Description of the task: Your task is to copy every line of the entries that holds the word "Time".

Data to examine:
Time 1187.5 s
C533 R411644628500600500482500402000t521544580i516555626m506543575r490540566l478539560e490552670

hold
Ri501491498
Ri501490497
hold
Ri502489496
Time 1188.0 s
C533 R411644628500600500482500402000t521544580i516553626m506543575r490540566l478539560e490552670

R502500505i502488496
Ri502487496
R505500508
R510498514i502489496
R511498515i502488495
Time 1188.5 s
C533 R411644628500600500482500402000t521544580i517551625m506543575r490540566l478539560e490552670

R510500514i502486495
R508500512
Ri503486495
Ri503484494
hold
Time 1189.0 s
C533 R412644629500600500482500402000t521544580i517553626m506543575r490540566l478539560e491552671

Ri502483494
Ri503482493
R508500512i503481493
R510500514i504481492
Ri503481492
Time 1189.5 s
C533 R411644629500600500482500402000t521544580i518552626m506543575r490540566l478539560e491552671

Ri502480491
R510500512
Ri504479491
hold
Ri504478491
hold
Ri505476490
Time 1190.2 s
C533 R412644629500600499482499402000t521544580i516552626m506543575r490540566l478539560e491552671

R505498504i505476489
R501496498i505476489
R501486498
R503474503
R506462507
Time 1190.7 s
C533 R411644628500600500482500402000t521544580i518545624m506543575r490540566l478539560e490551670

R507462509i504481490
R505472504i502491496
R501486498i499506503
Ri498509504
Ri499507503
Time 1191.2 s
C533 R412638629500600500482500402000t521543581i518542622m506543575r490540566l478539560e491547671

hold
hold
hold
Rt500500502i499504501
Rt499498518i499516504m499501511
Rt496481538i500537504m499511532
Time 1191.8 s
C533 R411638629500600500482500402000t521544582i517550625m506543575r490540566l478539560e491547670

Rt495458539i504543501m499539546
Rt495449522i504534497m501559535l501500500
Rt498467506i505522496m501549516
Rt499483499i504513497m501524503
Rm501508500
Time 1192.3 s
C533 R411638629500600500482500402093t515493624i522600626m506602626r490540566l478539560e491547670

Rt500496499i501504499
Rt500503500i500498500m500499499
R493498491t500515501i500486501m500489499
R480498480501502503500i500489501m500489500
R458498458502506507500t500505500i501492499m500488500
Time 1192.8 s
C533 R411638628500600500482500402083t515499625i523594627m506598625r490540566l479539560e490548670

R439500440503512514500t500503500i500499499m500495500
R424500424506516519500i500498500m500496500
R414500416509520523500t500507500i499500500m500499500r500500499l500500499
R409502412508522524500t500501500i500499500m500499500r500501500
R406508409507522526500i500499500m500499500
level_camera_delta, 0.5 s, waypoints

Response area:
Time 1187.5 s
Time 1188.0 s
Time 1188.5 s
Time 1189.0 s
Time 1189.5 s
Time 1190.2 s
Time 1190.7 s
Time 1191.2 s
Time 1191.8 s
Time 1192.3 s
Time 1192.8 s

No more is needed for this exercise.